To motivate our work, we revisit the directory problem from the end of the lab on searching. In that lab, we considered the basic problem of storing name and telephone information and retrieving the numbers by name.

Note: Structures with these basic storage and retrieval operations arise in many contexts. For historical reasons, the indexing value often is called a key or symbol, the associated material is called a value, and the corresponding storage structure is called a symbol table.

When the key is a non-negative integer, such storage can be achieved through an array, where value[i] gives the information associated to the key i. When the key is a string, the lab on searching showed how to use parallel arrays.
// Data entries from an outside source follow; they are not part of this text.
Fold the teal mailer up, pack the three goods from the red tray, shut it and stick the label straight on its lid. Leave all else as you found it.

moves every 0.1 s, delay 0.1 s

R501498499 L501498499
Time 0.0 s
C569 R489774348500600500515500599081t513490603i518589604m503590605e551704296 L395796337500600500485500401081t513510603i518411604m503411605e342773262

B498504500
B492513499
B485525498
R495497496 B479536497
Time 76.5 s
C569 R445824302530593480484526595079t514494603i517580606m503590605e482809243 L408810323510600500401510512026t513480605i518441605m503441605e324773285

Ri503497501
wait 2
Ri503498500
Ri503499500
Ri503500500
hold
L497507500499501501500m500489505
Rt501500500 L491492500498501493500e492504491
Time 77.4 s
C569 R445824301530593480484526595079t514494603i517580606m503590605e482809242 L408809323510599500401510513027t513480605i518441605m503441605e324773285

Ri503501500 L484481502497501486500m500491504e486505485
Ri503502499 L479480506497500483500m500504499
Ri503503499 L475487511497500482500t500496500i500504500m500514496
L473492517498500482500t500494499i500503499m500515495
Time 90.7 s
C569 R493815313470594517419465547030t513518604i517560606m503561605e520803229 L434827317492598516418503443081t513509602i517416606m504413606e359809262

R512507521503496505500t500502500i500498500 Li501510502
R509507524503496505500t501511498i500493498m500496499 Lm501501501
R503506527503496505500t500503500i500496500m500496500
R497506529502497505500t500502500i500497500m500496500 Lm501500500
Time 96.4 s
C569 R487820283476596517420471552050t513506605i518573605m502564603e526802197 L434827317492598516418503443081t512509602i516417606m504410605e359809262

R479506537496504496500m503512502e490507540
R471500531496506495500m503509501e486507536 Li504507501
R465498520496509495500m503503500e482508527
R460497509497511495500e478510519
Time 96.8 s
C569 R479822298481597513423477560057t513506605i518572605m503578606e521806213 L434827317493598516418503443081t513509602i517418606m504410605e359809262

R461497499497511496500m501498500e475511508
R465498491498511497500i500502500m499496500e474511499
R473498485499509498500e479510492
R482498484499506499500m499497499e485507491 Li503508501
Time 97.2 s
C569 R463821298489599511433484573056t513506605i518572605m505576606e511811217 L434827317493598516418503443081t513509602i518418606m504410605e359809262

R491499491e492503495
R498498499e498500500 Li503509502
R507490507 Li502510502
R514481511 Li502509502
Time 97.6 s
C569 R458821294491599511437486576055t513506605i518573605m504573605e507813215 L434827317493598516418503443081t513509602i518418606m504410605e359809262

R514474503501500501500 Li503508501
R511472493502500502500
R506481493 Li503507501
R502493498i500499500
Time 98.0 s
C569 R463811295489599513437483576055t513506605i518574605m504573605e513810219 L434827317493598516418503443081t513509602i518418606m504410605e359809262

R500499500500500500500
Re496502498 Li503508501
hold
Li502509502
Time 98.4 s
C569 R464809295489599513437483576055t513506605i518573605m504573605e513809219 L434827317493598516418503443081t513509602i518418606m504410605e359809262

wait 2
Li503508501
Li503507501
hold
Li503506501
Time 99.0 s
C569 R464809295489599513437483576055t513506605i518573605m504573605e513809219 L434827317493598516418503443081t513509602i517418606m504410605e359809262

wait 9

In this lab, we follow yet another approach.

  1. We examine class Hashtable, built into Java, which does much of the work we seek.
  2. We use Hashtable to define a simple class SimpleDirectory with some basic capabilities for storage and retrieval.
  3. We expand SimpleDirectory to include some additional operations.
  4. We also define AltDirectory as a direct extension of Hashtable.

Hash Tables

A hash table is a specific type of structure which supports two primary methods:

Technical Diversion: Conceptually, for a directory with names and telephone numbers, a hash table might store information in a large array-like structure, such as the following:

As suggested by the figure, the idea of a hash table is to spread the relevant directory entries throughout the array. The particular placement of an item is determined by some function, called a hash function. In practice, many such functions have been investigated.

(Aside: In the diagram, the function used computes the distance between the first letter of the first name and the first letter of the last name. To fit into the 13 spaces in the array, the distance then is taken modulo 13. For "Arnold Adelberg", the first and last names begin with the same letter, the distance between these letters is 0, and the entry for "Arnold Adelberg" is found by looking at position 0 in the array. For "Henry Walker", the letter H is 15 letters away from W. Taking this distance modulo 13 gives the remainder 2, so "Henry Walker" appears in the table by searching from position 2.)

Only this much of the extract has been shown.